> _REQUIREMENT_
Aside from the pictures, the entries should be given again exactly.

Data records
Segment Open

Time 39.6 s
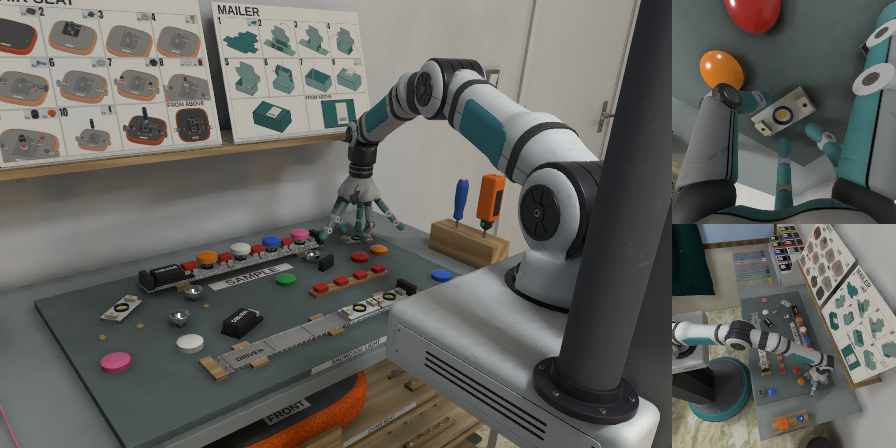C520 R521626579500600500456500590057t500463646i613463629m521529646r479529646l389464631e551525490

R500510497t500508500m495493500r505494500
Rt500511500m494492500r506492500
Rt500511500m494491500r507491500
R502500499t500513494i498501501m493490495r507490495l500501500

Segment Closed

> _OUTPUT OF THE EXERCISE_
Time 39.6 s
C520 R521626579500600500456500590057t500463646i613463629m521529646r479529646l389464631e551525490

R500510497t500508500m495493500r505494500
Rt500511500m494492500r506492500
Rt500511500m494491500r507491500
R502500499t500513494i498501501m493490495r507490495l500501500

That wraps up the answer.